While each wedding is unique and special, once the attendance cracks 100, you tend to find a pretty consistent cast of supporting characters. Some good, some bad, but all part of the experience.
So in honour of summer wedding season, we suggest that the next time you’re at one, have fun with a little game of “I Spy” and see how many of these reception regulars you can spot…
The Guy Who Thinks His Dance Moves are Hilarious
Probably an only child, this guy can’t get enough of the dance circle, but usually the dance circle has had quite enough of him. Humping motions, shopping carts, ironic twerking, and the odd worm are popular go-tos, but don’t be surprised if you see a sprinkler or a half-assed Carlton as the night goes on. Whatever you do, don’t encourage him.
The Perverted Uncle
He never fools anyone; nobody cares that much about what a 22-year-old plans to do with her Poli Sci degree. It’s not often this guy gets to chat up a young babe in a hot dress and be immune to incarceration, so witnesses or not, he’s taking full advantage of natural wedding-context assumption of good intentions by all. Often, this guest is accompanied by “The Aunt Pretending Not to be Embarrassed by Her Perverted Husband”.
The Grandparent Who Speaks Zero English
They don’t understand a damn thing anyone is saying all night – and who knows if they’re even at the right wedding – but that doesn’t stop them from smiling at everyone and everything and being downright adorable.
If you’re not looking to get trashed, you need to quickly spot this guest and avoid any interactions with them that are either near a bar or more than four minutes in length. Otherwise, you will get caught in the tequila crossfire. And don’t fool yourself; with this character, it’s never just one…
The Wedding Cougar
With less inhibitions and more access to camouflage, this sub-species of the most widely observed sexual predator is particularly common and especially dangerous within the wedding terrain. If caught in close proximity to one, it is often advised to distract it with alternate prey or to simply play dead.
The Total Mismatch
Nope, I don’t know how he ended up with her either, but what I do know is that it’s bothering everybody else in the room too. Maybe he’s really funny, maybe she’s been blackmailed, it could be anything…except fair.
The Dress-Code Rebel
Whatever their particular brand of sabotage – dress shorts, leather sports coat, floral shirt patter, skateboard shoes, a whacky tie – they are doing it for attention at somebody else’s wedding, so feel free to help them accessorize with a full glass of Merlot.
The Napping Geezer
Not only did they wake up a 4:30am and then eat their biggest meal of the decade two hours after bedtime, but they’ve also been to about a hundred of these things. Can you blame them for hitting the snooze button? Just snap quick pic with your camera phone and maybe check their pulse every couple of Michael Jackson songs.
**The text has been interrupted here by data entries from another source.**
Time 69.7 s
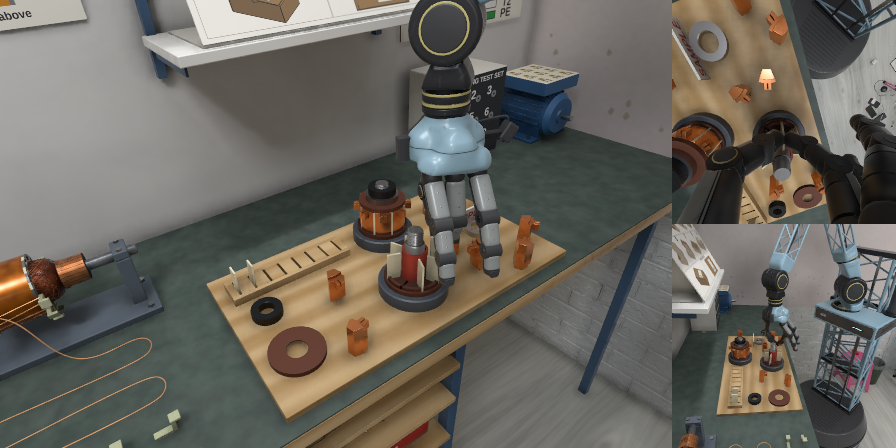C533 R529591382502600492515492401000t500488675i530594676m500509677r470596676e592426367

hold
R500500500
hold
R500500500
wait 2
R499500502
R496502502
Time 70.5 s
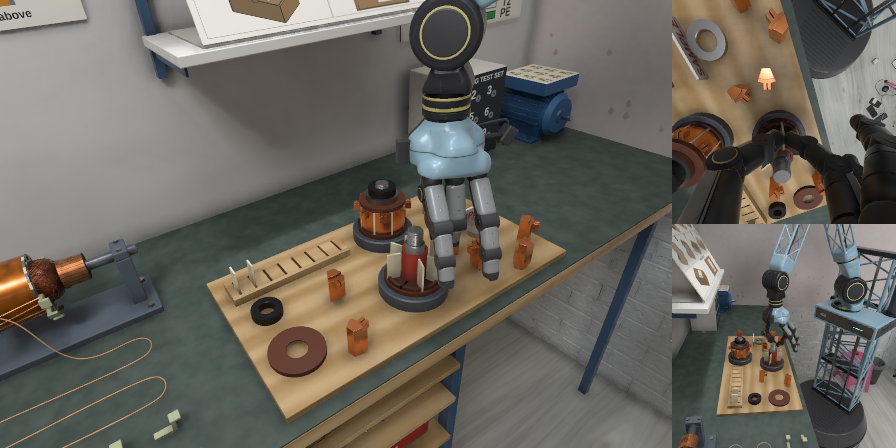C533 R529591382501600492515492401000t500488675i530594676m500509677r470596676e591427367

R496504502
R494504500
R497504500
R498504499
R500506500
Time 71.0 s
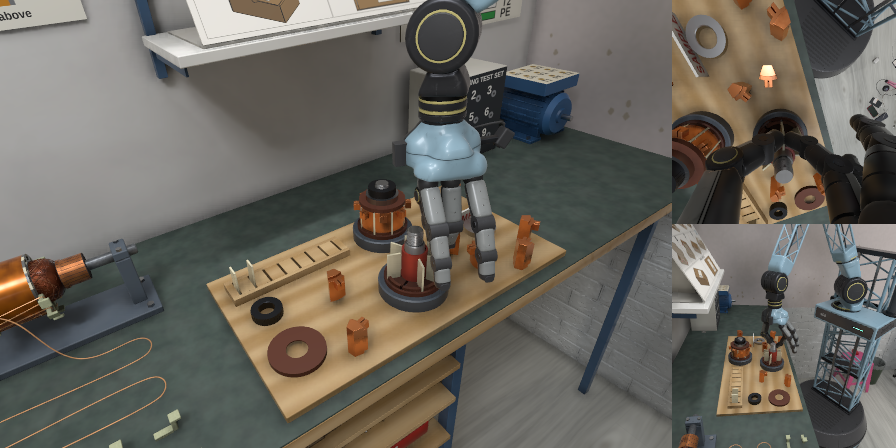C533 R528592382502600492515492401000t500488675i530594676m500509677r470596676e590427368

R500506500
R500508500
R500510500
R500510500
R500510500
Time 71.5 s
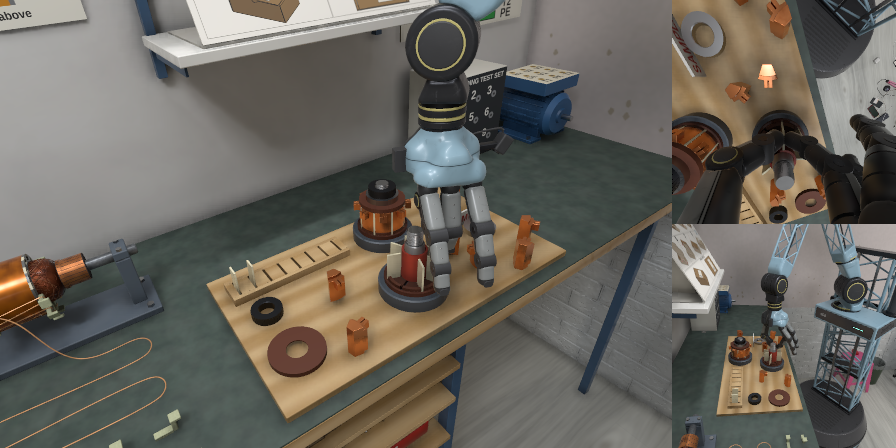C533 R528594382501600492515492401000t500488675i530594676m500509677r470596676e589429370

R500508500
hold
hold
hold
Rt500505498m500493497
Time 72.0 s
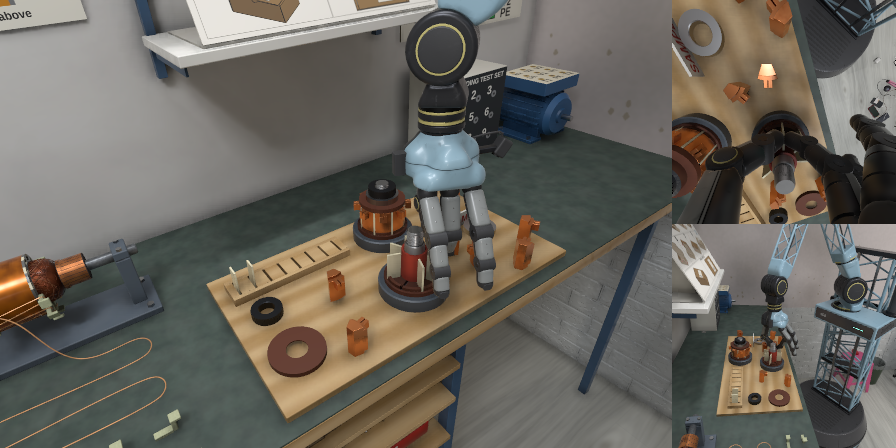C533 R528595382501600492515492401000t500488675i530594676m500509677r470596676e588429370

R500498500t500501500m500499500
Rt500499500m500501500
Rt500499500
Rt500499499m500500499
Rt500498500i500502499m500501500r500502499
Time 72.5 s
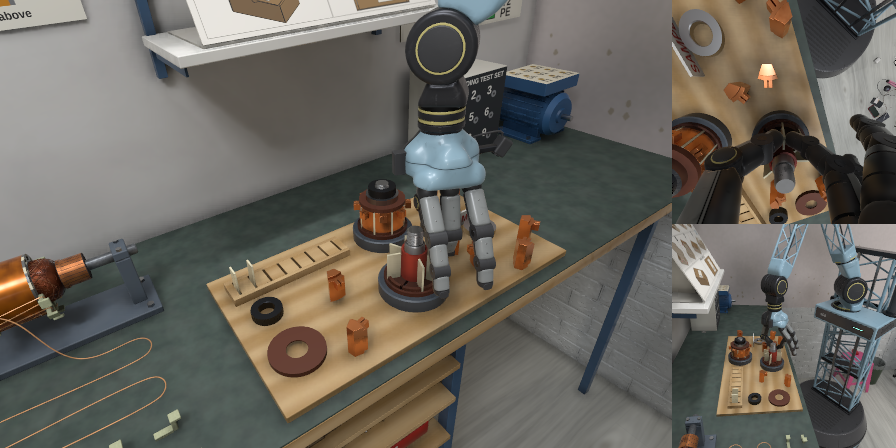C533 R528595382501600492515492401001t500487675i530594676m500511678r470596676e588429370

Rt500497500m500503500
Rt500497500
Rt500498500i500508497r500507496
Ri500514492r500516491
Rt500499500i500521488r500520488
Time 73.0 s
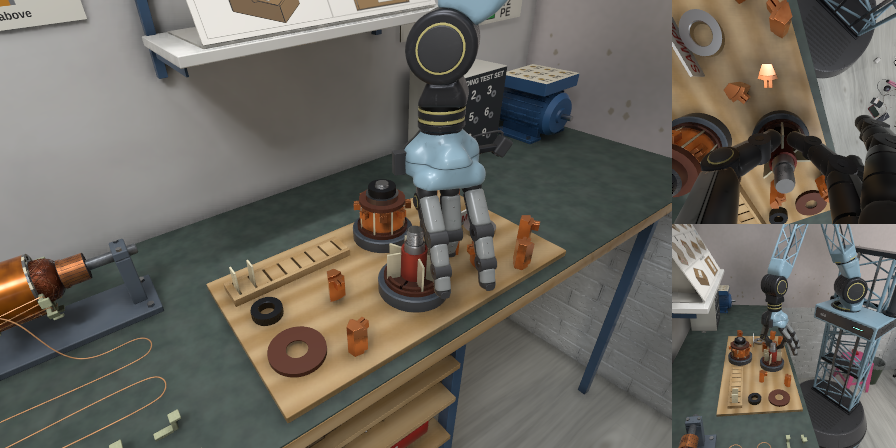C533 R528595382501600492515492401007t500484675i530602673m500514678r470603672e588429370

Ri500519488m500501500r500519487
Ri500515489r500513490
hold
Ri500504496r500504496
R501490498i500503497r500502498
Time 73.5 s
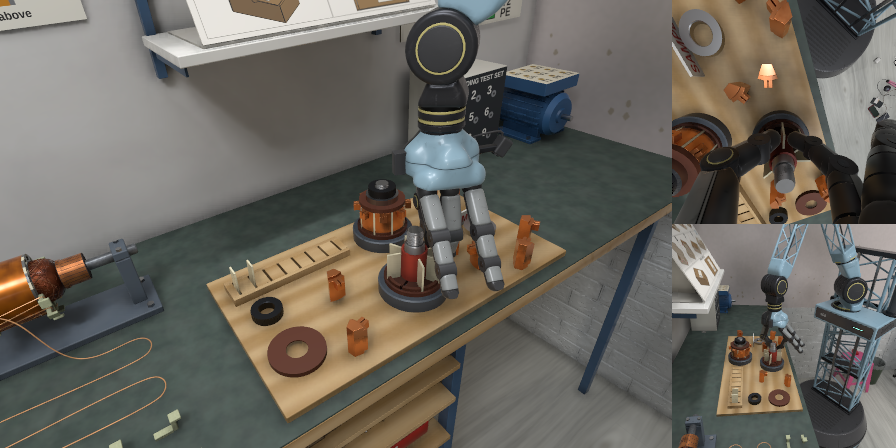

Bar, bathroom, bar, bar, bathroom, bar, bathroom, dance floor, bar, bathroom, bar, dance floor, bar, bar, bathroom, fresh air, bar, dance floor, bar, taxi, bathroom floor.
The Emotional Mess
Crying before the vows, during the speeches, and after the first dance? Bingo. Keep a safe distance. This is a hellish 26-minute conversation about “love”, “decisions” and “how quickly time goes by” just waiting to happen.
The Woman Whose New Home Address is the Dessert Table
There’s always one woman there with some kind of X-Men power that allows her to eat 16 pounds of candy and chocolate without sneezing out her pancreas. And you know exactly why her purse is twice its original size when she leaves.
The Boomer Who Can’t Stop Boogying
The most remarkable thing about this one is their total indifference to the actual music to which they are supposed to be dancing. Eminem? The twist. Guns ‘N Roses? The Maracas. Nicki Minaj? An impression of a roller-blader having a stroke. They don’t care and they don’t stop.
The Miserable Couple
If the general mood wasn’t so cheerful and heartwarming, maybe nobody would notice that these two only look each other in the eyes to mouth the word, “Die”. But given the context, these two usually aren’t difficult to spot. Especially since one of them often ends up going a tad heavy on the sauce…
There’s always someone at a wedding who has four-too-many, and unless the bride & groom hired Flava Flav as their MC, that someone is the real entertainment for the evening. But hey; that’s what open bars are for. Well, that and forgetting to tip eleven times in a row.